Right, that's 1 (was not aware that existed :-P)
And changing it to 0 solves the problem.
Next question is: how and why does it get set?
As userland has not changed (AFAIK), my first suspect remains the kernel.
# grep . /sys/devices/system/cpu/cpu*/cpufreq/ondemand/*
/sys/devices/system/cpu/cpu0/cpufreq/ondemand/ignore_nice_load:1
/sys/devices/system/cpu/cpu0/cpufreq/ondemand/powersave_bias:0
/sys/devices/system/cpu/cpu0/cpufreq/ondemand/sampling_rate:80000
/sys/devices/system/cpu/cpu0/cpufreq/ondemand/sampling_rate_max:40000000
/sys/devices/system/cpu/cpu0/cpufreq/ondemand/sampling_rate_min:40000
/sys/devices/system/cpu/cpu0/cpufreq/ondemand/up_threshold:90
/sys/devices/system/cpu/cpu1/cpufreq/ondemand/ignore_nice_load:1
/sys/devices/system/cpu/cpu1/cpufreq/ondemand/powersave_bias:0
/sys/devices/system/cpu/cpu1/cpufreq/ondemand/sampling_rate:80000
/sys/devices/system/cpu/cpu1/cpufreq/ondemand/sampling_rate_max:40000000
/sys/devices/system/cpu/cpu1/cpufreq/ondemand/sampling_rate_min:40000
/sys/devices/system/cpu/cpu1/cpufreq/ondemand/up_threshold:90
On Fri, 2009-06-12 at 10:25 -0700, Frans Pop wrote:
> Thanks for the quick reply Venki.
>
> On Friday 12 June 2009, Pallipadi, Venkatesh wrote:
> > What does ignore_nice under cpufreq/ondemand say?
>
> Right, that's 1 (was not aware that existed :-P)
> And changing it to 0 solves the problem.
OK. Good to know that there are no kernel bugs with honoring
ignore_nice_load setting. :)
> Next question is: how and why does it get set?
> As userland has not changed (AFAIK), my first suspect remains the kernel.
>
Kernel never sets this.
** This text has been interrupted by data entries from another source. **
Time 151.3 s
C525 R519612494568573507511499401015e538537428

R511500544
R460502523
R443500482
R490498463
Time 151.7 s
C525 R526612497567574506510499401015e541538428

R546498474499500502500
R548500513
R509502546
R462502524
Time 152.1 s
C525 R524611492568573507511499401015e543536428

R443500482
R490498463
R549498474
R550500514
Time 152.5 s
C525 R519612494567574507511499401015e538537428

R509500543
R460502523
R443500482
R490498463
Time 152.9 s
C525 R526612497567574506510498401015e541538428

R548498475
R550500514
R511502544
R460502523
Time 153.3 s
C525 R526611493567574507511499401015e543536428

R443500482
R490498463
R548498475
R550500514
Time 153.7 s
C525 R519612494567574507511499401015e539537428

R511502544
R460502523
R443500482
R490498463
It is initialized to 0 and provides a /sys
interface to user. I think it is set by some user app
(gnome-power-manager or some other app like that). That explains why it
is 0 initially after boot and gets changed later.
The support for ignore_nice_load=1 was broken in kernel for a short
while (arounf 2.6.28, IIRC). That may be the reason why this behavior
was not noticed earlier.
Thanks,
Venki
On Friday 12 June 2009, Pallipadi, Venkatesh wrote:
> On Fri, 2009-06-12 at 10:25 -0700, Frans Pop wrote:
> > On Friday 12 June 2009, Pallipadi, Venkatesh wrote:
> > > What does ignore_nice under cpufreq/ondemand say?
> >
> > Right, that's 1 (was not aware that existed :-P)
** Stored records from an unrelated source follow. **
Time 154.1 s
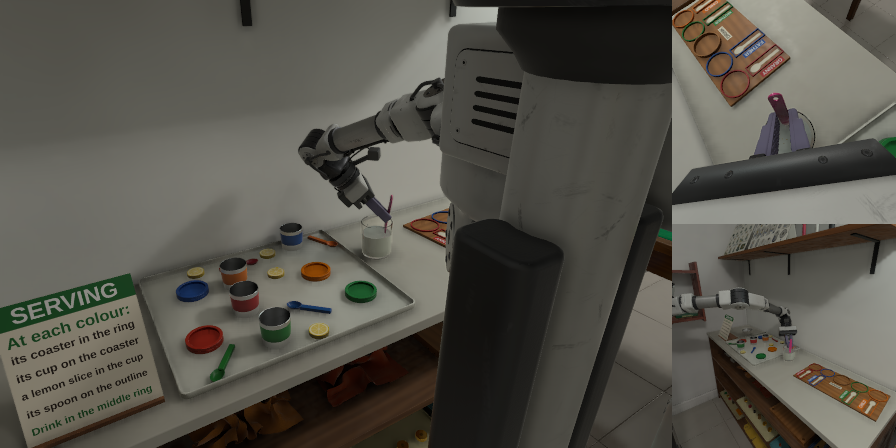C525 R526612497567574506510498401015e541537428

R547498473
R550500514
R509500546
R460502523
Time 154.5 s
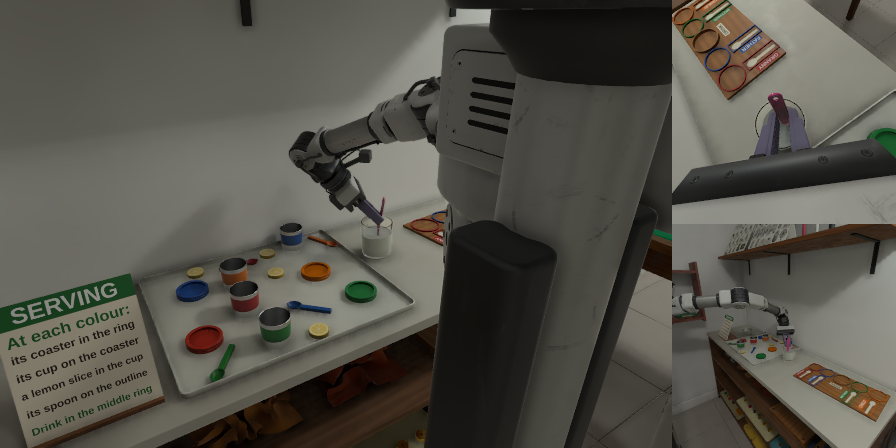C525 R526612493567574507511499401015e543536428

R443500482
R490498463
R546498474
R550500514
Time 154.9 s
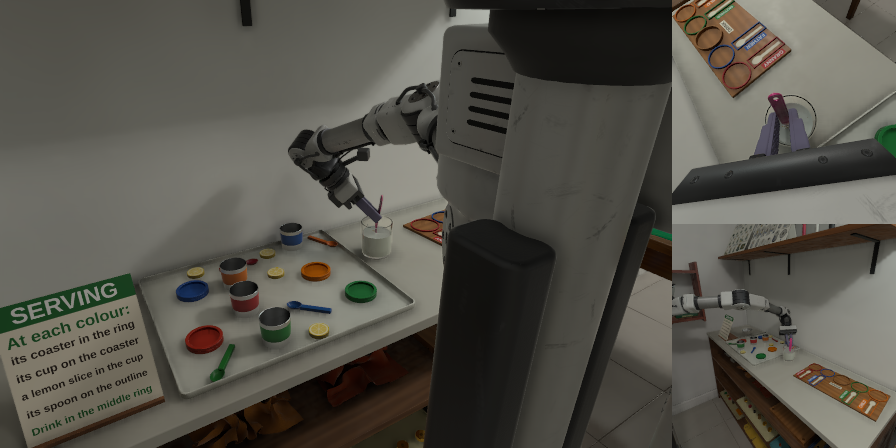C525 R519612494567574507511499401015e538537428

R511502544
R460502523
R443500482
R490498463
> > And changing it to 0 solves the problem.
>
> OK. Good to know that there are no kernel bugs with honoring
> ignore_nice_load setting. :)
>
> > Next question is: how and why does it get set?
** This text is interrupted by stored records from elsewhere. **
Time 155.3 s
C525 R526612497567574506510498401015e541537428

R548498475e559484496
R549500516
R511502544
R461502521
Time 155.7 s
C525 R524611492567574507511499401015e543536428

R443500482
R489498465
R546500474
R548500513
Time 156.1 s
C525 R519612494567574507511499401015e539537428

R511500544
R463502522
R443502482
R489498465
> > As userland has not changed (AFAIK), my first suspect remains the
> > kernel.
>
> Kernel never sets this. It is initialized to 0 and provides a /sys
> interface to user. I think it is set by some user app
> (gnome-power-manager or some other app like that). That explains why it
> is 0 initially after boot and gets changed later.
>
> The support for ignore_nice_load=1 was broken in kernel for a short
> while (arounf 2.6.28, IIRC). That may be the reason why this behavior
> was not noticed earlier.
Thanks for the info. I'll see if I can figure out what's responsible.
At least I know where to look now.
Cheers,
FJP
On Friday 12 June 2009, Frans Pop wrote:
> On Friday 12 June 2009, Pallipadi, Venkatesh wrote:
> > On Fri, 2009-06-12 at 10:25 -0700, Frans Pop wrote:
> > > On Friday 12 June 2009, Pallipadi, Venkatesh wrote:
> > > > What does ignore_nice under cpufreq/ondemand say?
> > >
> > > Right, that's 1 (was not aware that existed :-P)
> > > And changing it to 0 solves the problem.
> >
> > > Next question is: how and why does it get set?
> > > As userland has not changed (AFAIK), my first suspect remains the
> > > kernel.
> >
> > Kernel never sets this. It is initialized to 0 and provides a /sys
> > interface to user. I think it is set by some user app
> > (gnome-power-manager or some other app like that). That explains why
> > it is 0 initially after boot and gets changed later.
I think I have it figured out.
HAL has a method 'SetCPUFreqConsiderNice' which writes the file.
I use KDE's kpowersave, which has some code that calls that method through
dbus and sets the value to the value of a function getAcAdapter().
I.e, the intention seems to be to ignore niced processes when not on AC
(if I understand Matthew Garrett's blog posts correctly that is probably
not even correct policy, but let's ignore that for now).
But it also looks like the whole implementation, either in kpowersave or
in hal/dbus (or quite likely all three), is so crap that ignore_nice only
actually does get set if the moon is in phase with Saturn or something
like that. At least, I've tried undocking my notebook (removed AC) a few
times without seeing any change in ignore_nice.
I've got an inotify on the file now, so I should get some info next time
the setting does get changed. Possibly that will confirm this theory.
After that I'll probably change the kpowersave source and remove the code
that changes the setting.
Thanks again for the pointers!
Cheers,
FJP